What does it mean to read Line’s story in a time of genocides? Here on the page is the story of a ten-year-old girl severed from her childhood home and country, a loss so profound and irrevocable that it eventually made her stop eating. The displacement caused a fault in her life in a physical sense. She was thrown into a strange land with no point of reference. “Nothing belonged to her in France, not even her feelings. All she truly possessed was her silence.” Silence as protest. Refusal to eat as a response to lack of love. Willingness to die as dissent against inhumane conditions. A silence that asks: what is our role in this genocide? How can we rethink the notion of rescue, not in the sense of American saviorism, helping with “urgency and a sense of duty that American forces had displayed in Normandy,” as Line described, but returning some humanity to—no, recognizing the humanity in our fellow human beings who are suffering?
“The first thing to do is simply to reject in thought and action any acquiescent or fatalistic way of thinking,” Camus offered in a speech he gave at NYU in 1946. “Call things by their name and understand that we kill millions of people each time we agree to think certain thoughts.” When Palestinian journalist Bisan Owda called for a global week of strike for a permanent ceasefire, i wanted to participate but couldn’t afford to not receive a paycheck, having to pay rent in a city that is too busy furnishing itself with luxury buildings to care for people sleeping in train stations flooded whenever there is a little bit of rain. Feeling out of breath during my commute, i opened Line’s book. This is why i turn to literature again and again: a small window into the life and struggles of someone else, one story at a time. Don’t look away. Stop seeing her as an illness, a nuisance. This girl, almost too weak to open her mouth, is just about to speak.
/
Line came to New York in late August during a rainstorm to give a reading at Housing Works. i hadn’t yet read her book, so my fragmented notes from that day formed my first impression of Line: “flower… uprooted... not nourished... maternal lineage—roots... new roots... I love Camus... I got my new roots in literature.” Her words made me think of literature as a web, a support network underground, where the dead are not dead.

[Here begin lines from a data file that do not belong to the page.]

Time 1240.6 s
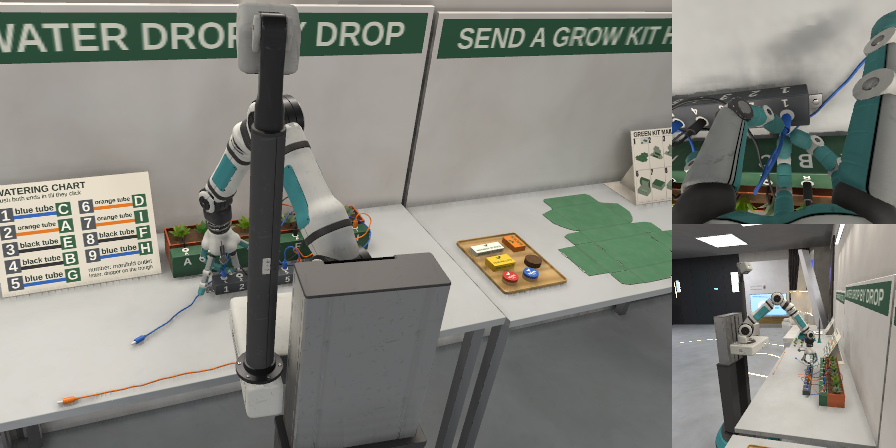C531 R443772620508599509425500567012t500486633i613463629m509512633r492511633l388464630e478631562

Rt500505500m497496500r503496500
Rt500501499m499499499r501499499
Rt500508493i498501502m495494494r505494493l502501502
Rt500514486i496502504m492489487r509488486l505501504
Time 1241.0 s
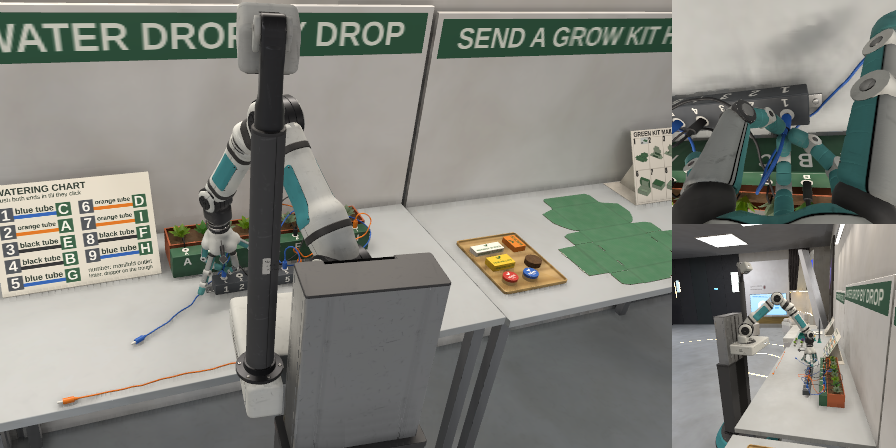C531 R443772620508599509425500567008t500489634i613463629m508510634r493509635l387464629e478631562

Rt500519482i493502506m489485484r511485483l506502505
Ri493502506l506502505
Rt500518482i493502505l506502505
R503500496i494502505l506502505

After her reading, i kept thinking about the power of words, of meaning and reference. i kept thinking about the books Line read in the hospital. She must have understood something from the books, and more importantly, she must have felt understood by the books she was reading. Something that no one around her in real life at that time could offer. i’m writing a review of Line’s book, but to me, a good book is one that helps the reader to re-view their own life from new perspectives. Reading Line’s book was like that for me. It chilled my bones, because of the memories it woke in me, but it was also the best hug, through layers of translation and interpretation. Her words fell with snow-like clarity and held a power over me, making me look at my life again and this world i’m sharing with others, each with a story of their own.

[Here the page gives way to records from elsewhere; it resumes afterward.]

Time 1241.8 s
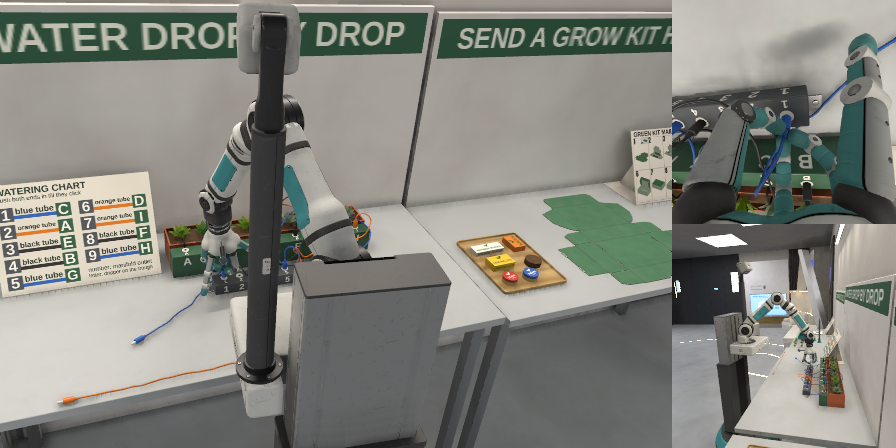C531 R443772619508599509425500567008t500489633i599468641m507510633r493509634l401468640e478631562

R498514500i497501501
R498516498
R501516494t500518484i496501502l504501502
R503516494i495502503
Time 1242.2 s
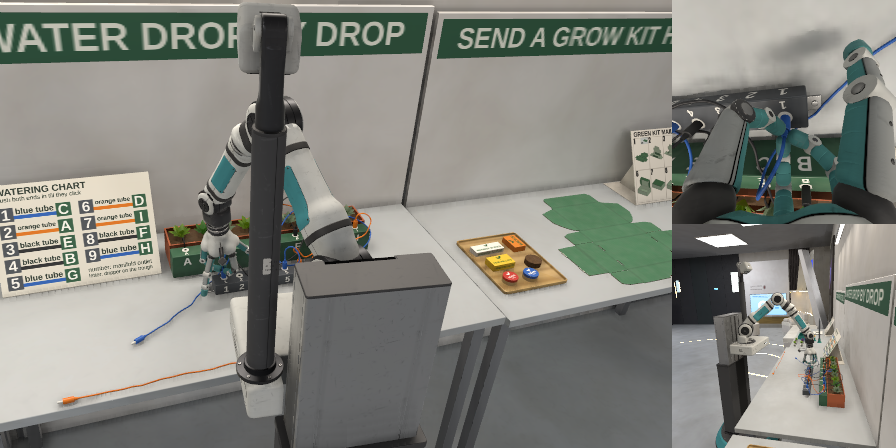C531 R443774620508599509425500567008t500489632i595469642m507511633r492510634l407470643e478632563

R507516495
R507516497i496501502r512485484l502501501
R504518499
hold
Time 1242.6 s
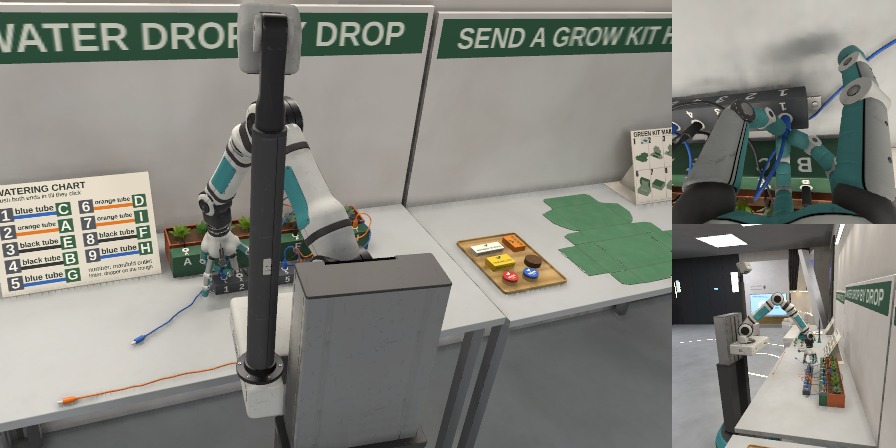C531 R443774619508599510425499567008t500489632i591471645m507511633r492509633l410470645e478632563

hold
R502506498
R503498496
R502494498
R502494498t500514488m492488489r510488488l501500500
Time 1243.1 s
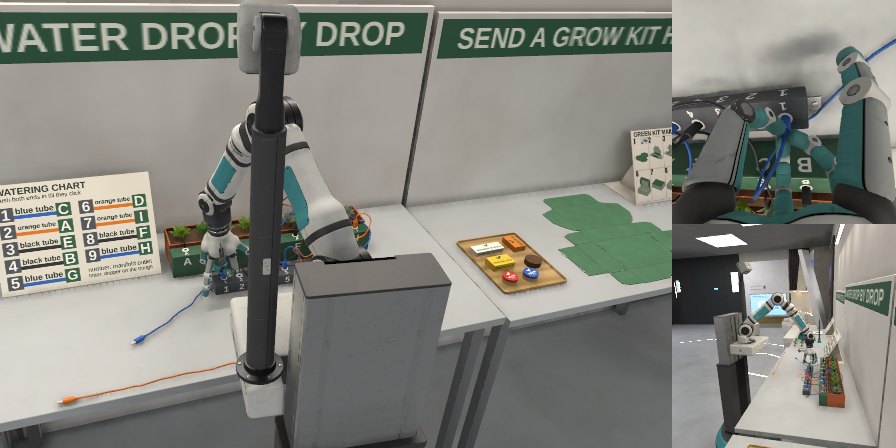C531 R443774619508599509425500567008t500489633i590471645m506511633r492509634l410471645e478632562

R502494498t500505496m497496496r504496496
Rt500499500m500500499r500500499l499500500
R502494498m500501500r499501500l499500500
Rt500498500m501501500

i think many American readers, particularly immigrant readers, will recognize traces of their own stories as they read Line’s book. The familiar story of moving for a better life, only to find that unhappiness has saturated modern society, alongside a ton of formalism, hypocrisy, and policing. A society in which people are measured, as Camus remarked in the aforementioned speech, by success instead of dignity. Consumerism is offered as a distraction to a deep-seated unhappiness, nationalism as a fake solution to disintegrating communities. What is left behind? What is the cost to (not) look back? One thing is known for sure: there is no going back. Where, then, do we go from here?

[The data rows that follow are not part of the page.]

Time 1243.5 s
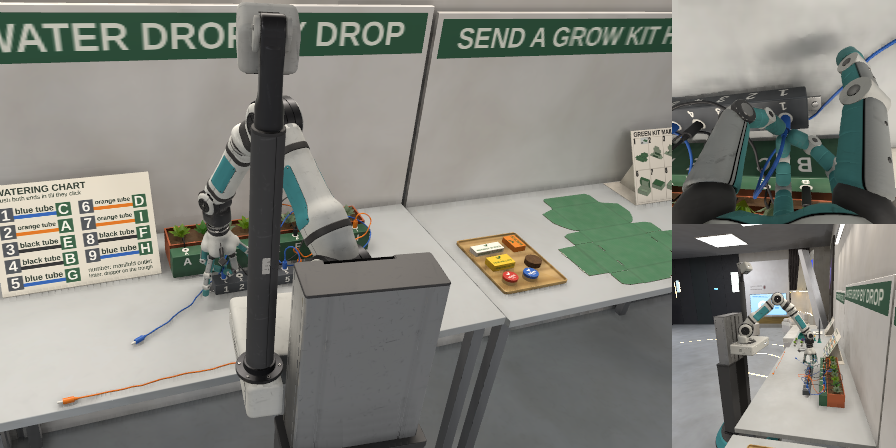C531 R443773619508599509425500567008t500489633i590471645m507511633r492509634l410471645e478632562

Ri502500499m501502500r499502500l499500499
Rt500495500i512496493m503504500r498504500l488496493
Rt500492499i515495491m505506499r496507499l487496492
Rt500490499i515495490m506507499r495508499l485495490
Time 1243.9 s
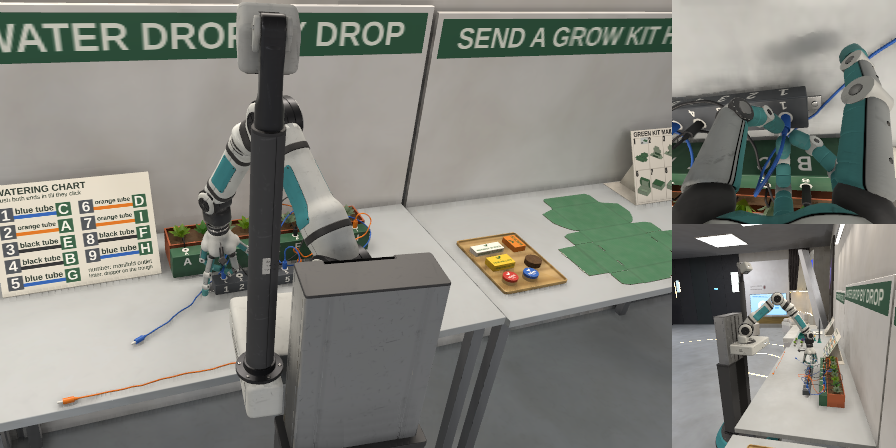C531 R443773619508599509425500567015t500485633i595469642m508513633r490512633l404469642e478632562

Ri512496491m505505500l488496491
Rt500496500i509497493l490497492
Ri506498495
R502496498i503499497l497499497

Toward the end the book, Line is crying on the backseat of her grandfather’s motorbike as it cuts through the traffic of Hà Nội. Thirteen years after the breakage, she comes to the realization that the childhood she was trying to recover is gone. The past is already past, yet she has a present and a future that she can claim as her own. i’m moved by the way Line transcribes her past without blame. There is so much bravery in saying: this was my past and this was the pain i suffered. Now i choose to live.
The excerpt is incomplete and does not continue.